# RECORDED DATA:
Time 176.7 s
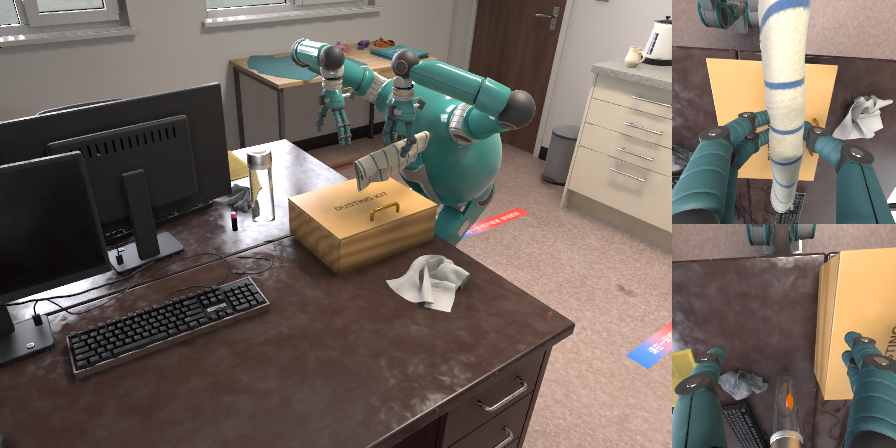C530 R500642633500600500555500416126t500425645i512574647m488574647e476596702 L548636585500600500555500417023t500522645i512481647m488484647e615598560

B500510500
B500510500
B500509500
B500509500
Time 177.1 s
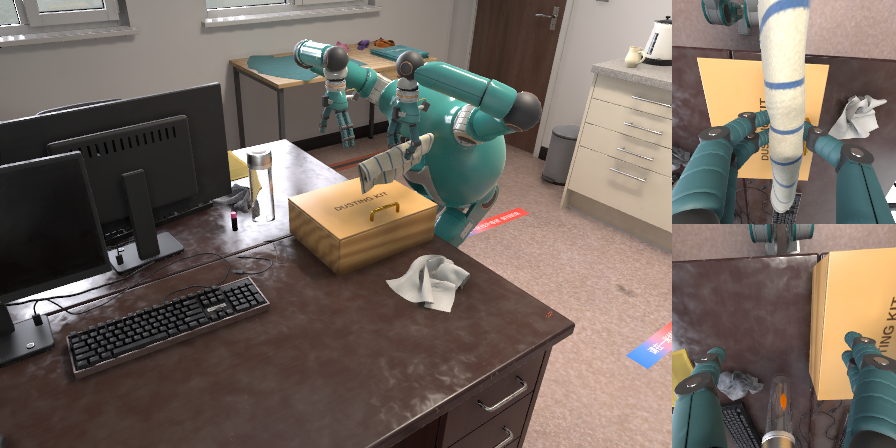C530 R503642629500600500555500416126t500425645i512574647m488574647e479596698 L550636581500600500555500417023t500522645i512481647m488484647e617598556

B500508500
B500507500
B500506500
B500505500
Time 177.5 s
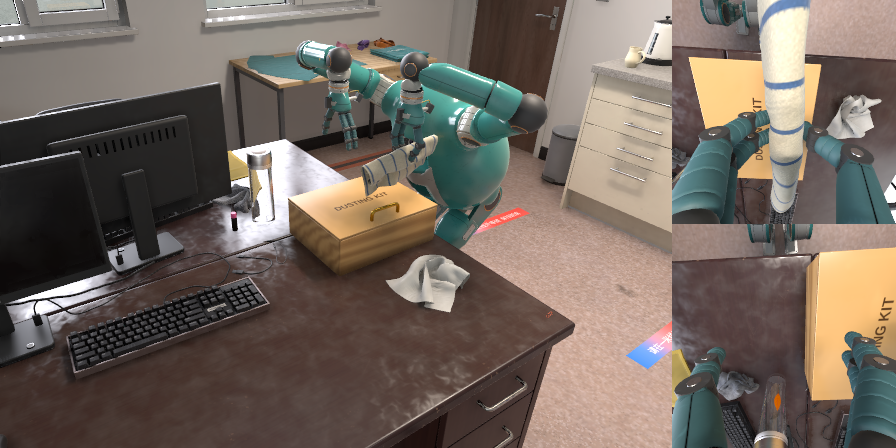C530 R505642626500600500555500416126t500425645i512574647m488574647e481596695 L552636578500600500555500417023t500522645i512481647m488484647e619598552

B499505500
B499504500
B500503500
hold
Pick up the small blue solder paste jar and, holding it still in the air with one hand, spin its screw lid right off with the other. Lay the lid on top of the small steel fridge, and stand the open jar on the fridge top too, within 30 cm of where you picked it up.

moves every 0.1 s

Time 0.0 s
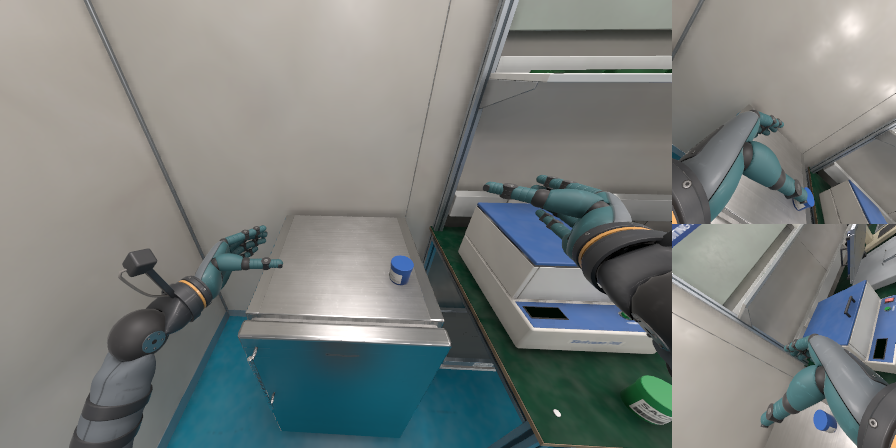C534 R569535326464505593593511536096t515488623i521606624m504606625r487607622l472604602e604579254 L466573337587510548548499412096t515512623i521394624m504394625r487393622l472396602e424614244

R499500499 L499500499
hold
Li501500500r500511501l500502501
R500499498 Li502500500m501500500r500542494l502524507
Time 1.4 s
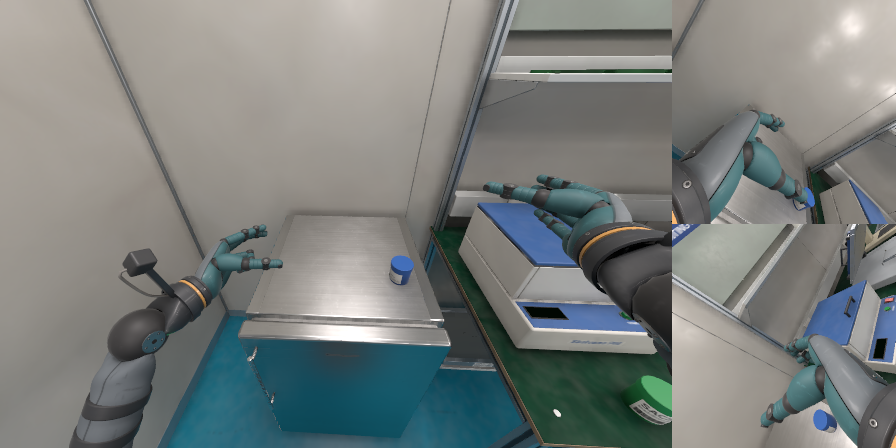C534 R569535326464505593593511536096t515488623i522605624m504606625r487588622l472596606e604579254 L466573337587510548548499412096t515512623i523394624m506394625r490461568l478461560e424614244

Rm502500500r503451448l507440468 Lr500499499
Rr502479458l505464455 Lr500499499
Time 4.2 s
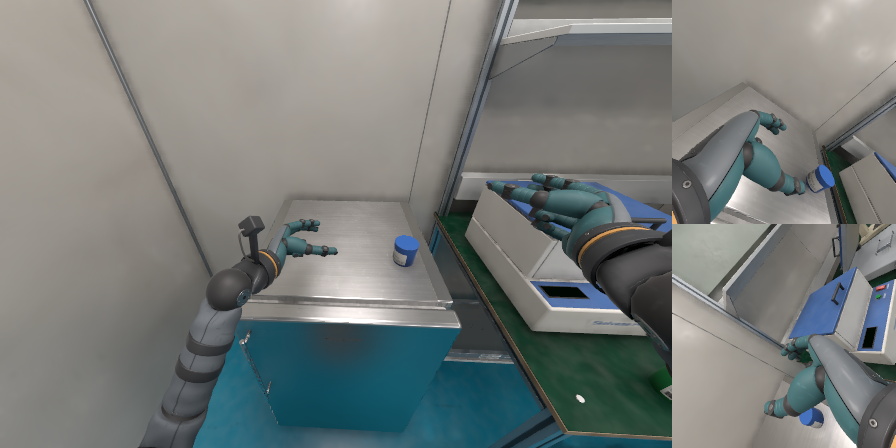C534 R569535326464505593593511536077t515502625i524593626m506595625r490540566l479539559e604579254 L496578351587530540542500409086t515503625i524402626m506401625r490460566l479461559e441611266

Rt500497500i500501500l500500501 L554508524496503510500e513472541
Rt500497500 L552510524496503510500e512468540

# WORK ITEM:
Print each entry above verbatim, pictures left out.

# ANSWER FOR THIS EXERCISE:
Time 176.7 s
C530 R500642633500600500555500416126t500425645i512574647m488574647e476596702 L548636585500600500555500417023t500522645i512481647m488484647e615598560

B500510500
B500510500
B500509500
B500509500
Time 177.1 s
C530 R503642629500600500555500416126t500425645i512574647m488574647e479596698 L550636581500600500555500417023t500522645i512481647m488484647e617598556

B500508500
B500507500
B500506500
B500505500
Time 177.5 s
C530 R505642626500600500555500416126t500425645i512574647m488574647e481596695 L552636578500600500555500417023t500522645i512481647m488484647e619598552

B499505500
B499504500
B500503500
hold
Pick up the small blue solder paste jar and, holding it still in the air with one hand, spin its screw lid right off with the other. Lay the lid on top of the small steel fridge, and stand the open jar on the fridge top too, within 30 cm of where you picked it up.

moves every 0.1 s

Time 0.0 s
C534 R569535326464505593593511536096t515488623i521606624m504606625r487607622l472604602e604579254 L466573337587510548548499412096t515512623i521394624m504394625r487393622l472396602e424614244

R499500499 L499500499
hold
Li501500500r500511501l500502501
R500499498 Li502500500m501500500r500542494l502524507
Time 1.4 s
C534 R569535326464505593593511536096t515488623i522605624m504606625r487588622l472596606e604579254 L466573337587510548548499412096t515512623i523394624m506394625r490461568l478461560e424614244

Rm502500500r503451448l507440468 Lr500499499
Rr502479458l505464455 Lr500499499
Time 4.2 s
C534 R569535326464505593593511536077t515502625i524593626m506595625r490540566l479539559e604579254 L496578351587530540542500409086t515503625i524402626m506401625r490460566l479461559e441611266

Rt500497500i500501500l500500501 L554508524496503510500e513472541
Rt500497500 L552510524496503510500e512468540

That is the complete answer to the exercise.